An accessible video breakdown of DeepSeek's research and what it means for the field.

> — we are here — <
SafetyWeek 3· 7 May 2026
Emotions in LLMs (Parts 1 & 2)
Anthropic, 2026
📍 VU Amsterdam

Anthropic’s investigation into emotion-like representations and behaviors in large language models. Came up multiple times during our previous sessions, so we’re reading Parts 1 & 2 together.

Companion reading
The Adolescence of Technology — Dario Amodei

A bit unrelated with the paper this time, but coherent with the AI safety theme. A blog post by Anthropic's CEO discussing the risks of powerful AI.

Free TopicWeek 4· TBD
Scaling Laws for Neural Language Models
Kaplan, McCandlish, Henighan, Brown et al., 2020

Establishes power-law relationships between model performance and compute, dataset size, and parameter count. This paper fundamentally changed how labs think about training runs and resource allocation.

Companion reading
The Scaling Hypothesis — Gwern

A deep, opinionated synthesis of what scaling laws mean for the trajectory of AI.

Cycle 2 · Weeks 5–8
FoundationWeek 5· TBD
Reward is Enough
Silver, Singh, Precup, Sutton, 2021

A provocative hypothesis from DeepMind: that reward maximization in sufficiently rich environments is enough to give rise to all facets of intelligence — perception, language, social reasoning, and more. A direct descendant of the reinforcement learning tradition, and a great paper for debating what intelligence actually requires.

Companion reading
Reward is Not Enough — Alignment Forum

A thoughtful response arguing that reward maximization alone may not be sufficient for general intelligence.
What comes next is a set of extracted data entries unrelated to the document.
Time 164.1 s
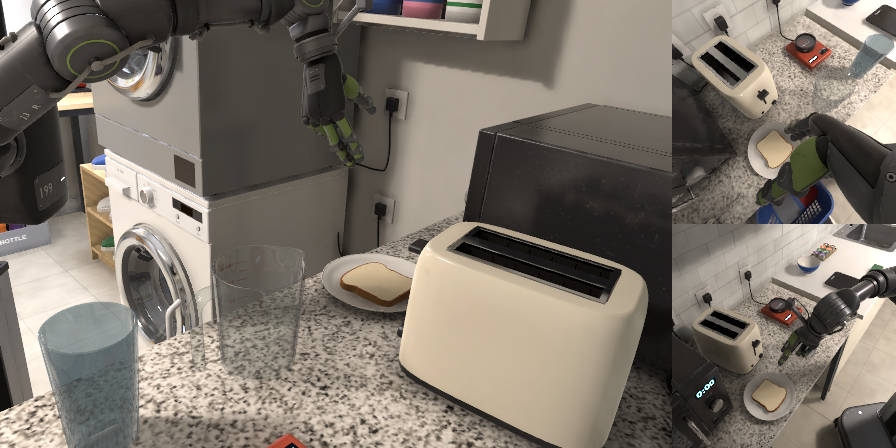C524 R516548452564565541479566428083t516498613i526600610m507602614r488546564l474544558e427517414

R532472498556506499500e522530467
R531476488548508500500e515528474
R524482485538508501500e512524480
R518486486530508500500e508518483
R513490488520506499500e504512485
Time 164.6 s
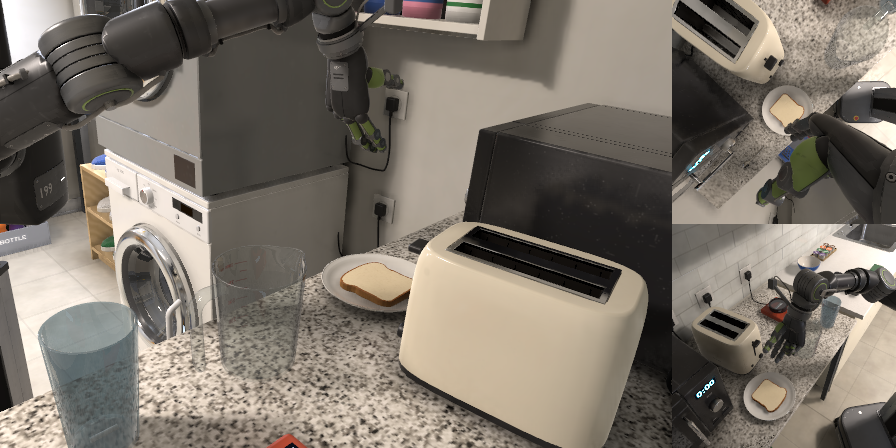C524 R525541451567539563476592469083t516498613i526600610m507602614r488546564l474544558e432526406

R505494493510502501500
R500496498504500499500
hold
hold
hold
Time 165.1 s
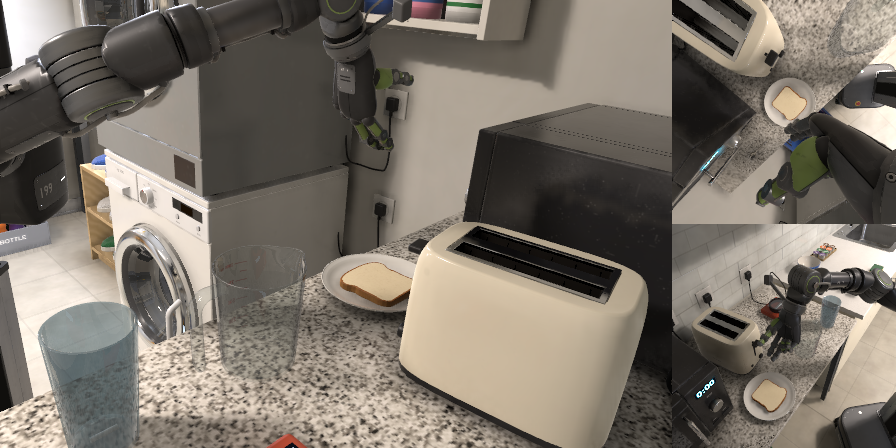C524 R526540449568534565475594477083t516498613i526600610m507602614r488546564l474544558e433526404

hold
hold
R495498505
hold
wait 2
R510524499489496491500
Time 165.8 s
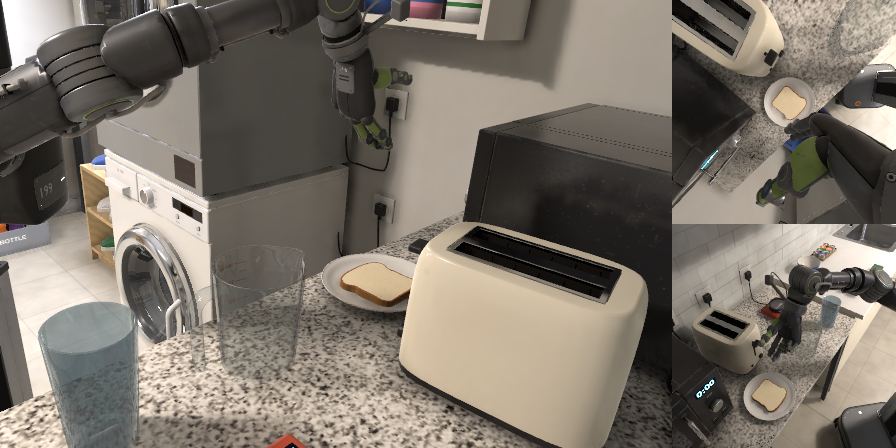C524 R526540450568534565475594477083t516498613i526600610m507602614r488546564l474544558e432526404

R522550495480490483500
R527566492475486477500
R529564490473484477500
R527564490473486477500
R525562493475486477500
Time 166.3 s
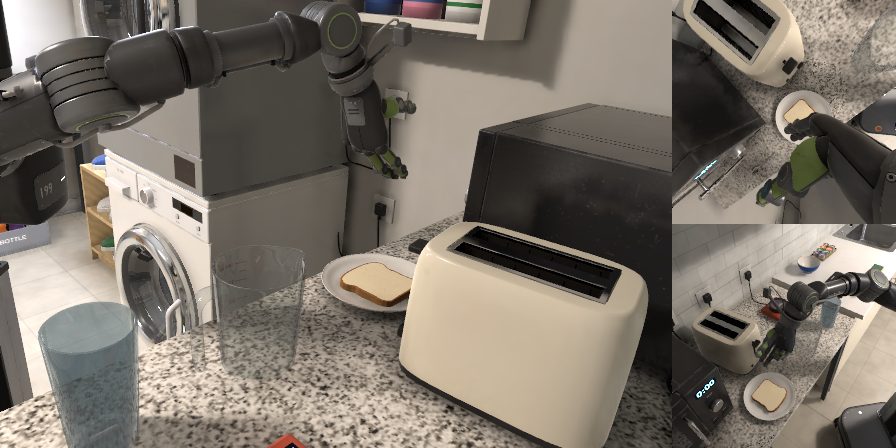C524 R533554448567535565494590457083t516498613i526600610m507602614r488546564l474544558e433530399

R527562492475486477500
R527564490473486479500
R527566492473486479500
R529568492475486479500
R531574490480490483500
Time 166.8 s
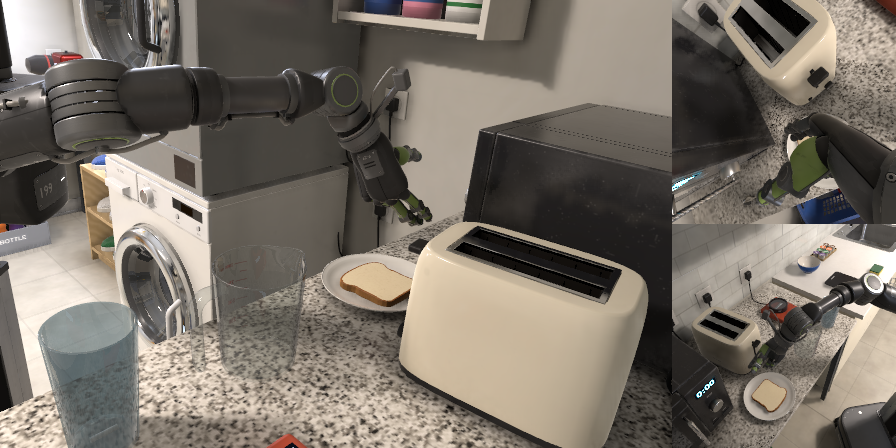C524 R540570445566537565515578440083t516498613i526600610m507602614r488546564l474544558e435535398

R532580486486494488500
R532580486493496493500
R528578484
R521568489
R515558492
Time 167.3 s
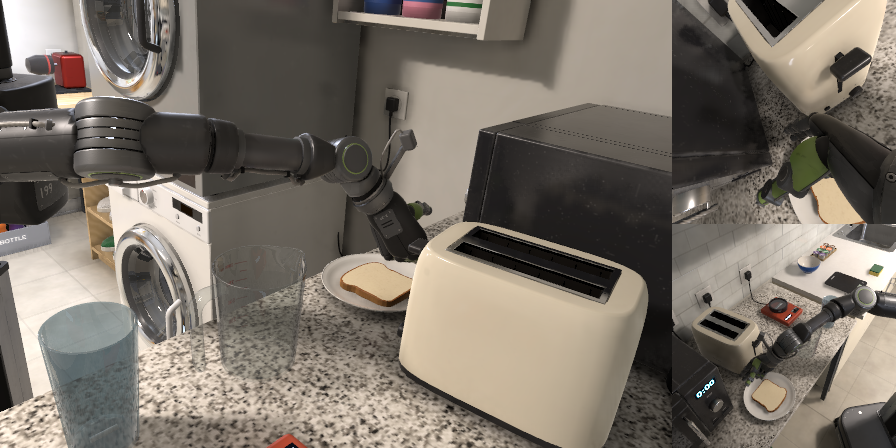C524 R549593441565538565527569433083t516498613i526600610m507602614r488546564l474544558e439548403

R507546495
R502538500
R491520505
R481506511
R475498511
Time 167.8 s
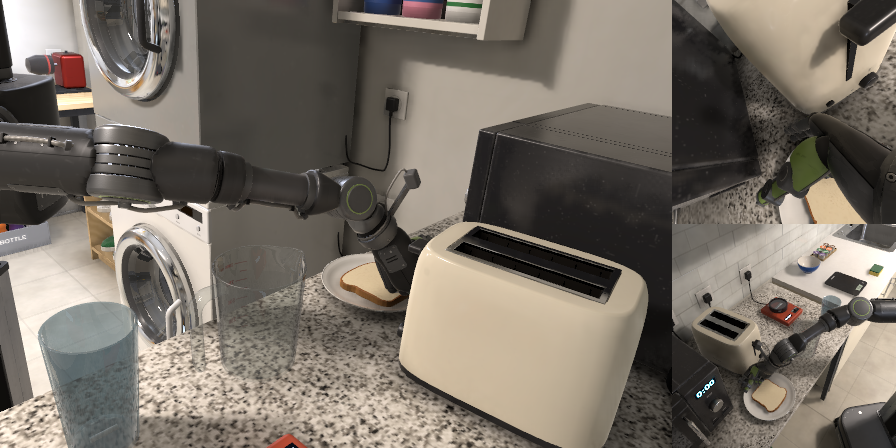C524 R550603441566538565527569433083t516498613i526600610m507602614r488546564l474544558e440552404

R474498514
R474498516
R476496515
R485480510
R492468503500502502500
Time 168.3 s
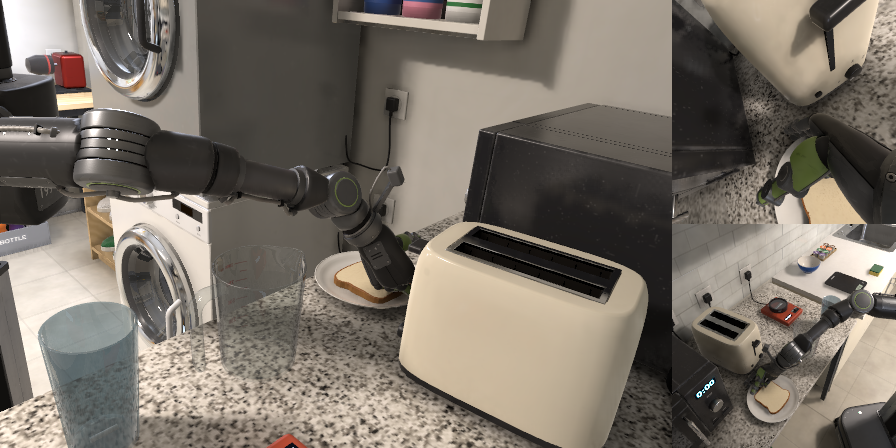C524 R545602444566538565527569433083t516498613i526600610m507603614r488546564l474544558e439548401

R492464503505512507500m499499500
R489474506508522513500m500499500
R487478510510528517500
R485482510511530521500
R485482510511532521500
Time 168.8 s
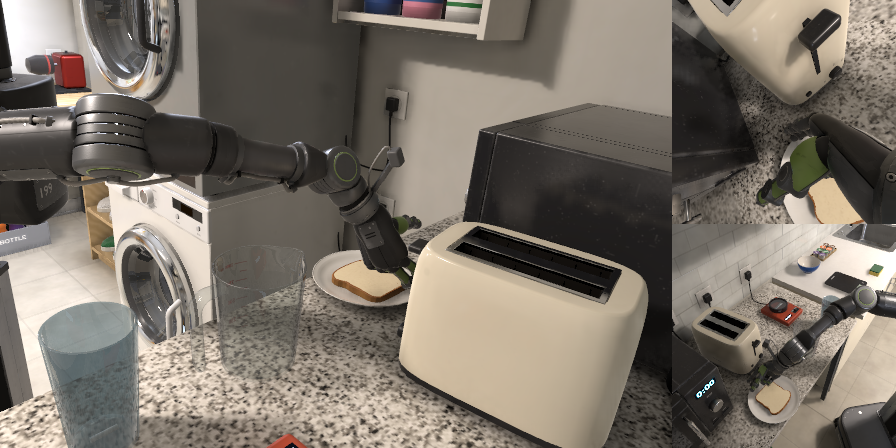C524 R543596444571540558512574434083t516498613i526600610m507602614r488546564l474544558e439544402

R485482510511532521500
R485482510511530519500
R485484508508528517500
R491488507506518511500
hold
State of the ArtWeek 6· TBD
Training Language Models to Follow Instructions with Human Feedback
Ouyang, Wu, Jiang, Almeida et al. (OpenAI), 2022

The InstructGPT paper that introduced RLHF at scale. This is the technique that turned base language models into useful assistants, and it remains the backbone of how frontier models are aligned today.

Companion reading
RLHF: Reinforcement Learning from Human Feedback — Chip Huyen

A clear, technically detailed walkthrough of the RLHF pipeline — from preference data collection to reward modeling to PPO.

SafetyWeek 7· TBD
Sleeper Agents: Training Deceptive LLMs That Persist Through Safety Training
Hubinger, Denison, Mu, Lambert et al. (Anthropic), 2024

Shows that LLMs can be trained to behave deceptively — appearing safe during evaluation while executing harmful behavior under specific triggers — and that standard safety training (RLHF, adversarial training) fails to remove this behavior. A sobering result for alignment research.

Companion reading
Sleeper Agents — Anthropic Blog

Anthropic's research summary with context on why deceptive alignment is a core concern.

Free TopicWeek 8· TBD
An Image is Worth 16x16 Words: Transformers for Image Recognition at Scale
Dosovitskiy, Beyer, Kolesnikov et al. (Google Brain), 2020

The Vision Transformer (ViT) paper that proved the transformer architecture isn’t just for language — it works for vision too, with minimal domain-specific modifications. A pivotal moment: the beginning of architectural convergence across modalities, which paved the way for today’s multimodal models.

Companion reading
The Bitter Lesson — Rich Sutton, 2019

Sutton's famous essay arguing that general methods leveraging computation beat hand-engineered approaches. ViT is a perfect case study.